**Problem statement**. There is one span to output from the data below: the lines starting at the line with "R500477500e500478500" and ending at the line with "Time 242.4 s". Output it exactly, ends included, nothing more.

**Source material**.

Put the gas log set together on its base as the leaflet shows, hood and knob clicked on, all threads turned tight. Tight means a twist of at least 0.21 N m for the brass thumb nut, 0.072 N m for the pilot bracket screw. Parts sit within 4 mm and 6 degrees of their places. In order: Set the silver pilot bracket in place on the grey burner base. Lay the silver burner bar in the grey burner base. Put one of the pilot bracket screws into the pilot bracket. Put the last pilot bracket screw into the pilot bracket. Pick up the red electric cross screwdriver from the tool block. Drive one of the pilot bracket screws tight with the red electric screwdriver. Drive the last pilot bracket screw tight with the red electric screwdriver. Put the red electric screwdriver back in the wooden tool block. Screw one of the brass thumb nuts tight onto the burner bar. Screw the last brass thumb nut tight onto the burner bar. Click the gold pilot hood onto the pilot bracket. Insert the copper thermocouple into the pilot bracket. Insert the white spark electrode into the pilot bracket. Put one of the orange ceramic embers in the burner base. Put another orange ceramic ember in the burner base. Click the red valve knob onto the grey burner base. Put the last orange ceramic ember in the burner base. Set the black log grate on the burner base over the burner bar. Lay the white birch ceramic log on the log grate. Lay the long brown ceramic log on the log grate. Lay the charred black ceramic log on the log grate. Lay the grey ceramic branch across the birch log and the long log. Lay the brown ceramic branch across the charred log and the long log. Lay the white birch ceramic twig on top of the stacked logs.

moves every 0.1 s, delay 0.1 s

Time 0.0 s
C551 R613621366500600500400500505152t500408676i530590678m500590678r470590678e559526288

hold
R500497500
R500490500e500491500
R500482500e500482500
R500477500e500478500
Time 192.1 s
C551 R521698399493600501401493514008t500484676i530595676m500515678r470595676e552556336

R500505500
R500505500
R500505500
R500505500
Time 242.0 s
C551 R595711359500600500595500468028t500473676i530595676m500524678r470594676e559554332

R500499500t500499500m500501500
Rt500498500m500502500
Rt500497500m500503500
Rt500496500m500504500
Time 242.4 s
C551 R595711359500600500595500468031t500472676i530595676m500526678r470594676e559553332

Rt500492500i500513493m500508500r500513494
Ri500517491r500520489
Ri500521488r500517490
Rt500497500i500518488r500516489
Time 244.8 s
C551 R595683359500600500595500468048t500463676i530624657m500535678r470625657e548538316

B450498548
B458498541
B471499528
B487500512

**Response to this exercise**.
R500477500e500478500
Time 192.1 s
C551 R521698399493600501401493514008t500484676i530595676m500515678r470595676e552556336

R500505500
R500505500
R500505500
R500505500
Time 242.0 s
C551 R595711359500600500595500468028t500473676i530595676m500524678r470594676e559554332

R500499500t500499500m500501500
Rt500498500m500502500
Rt500497500m500503500
Rt500496500m500504500
Time 242.4 s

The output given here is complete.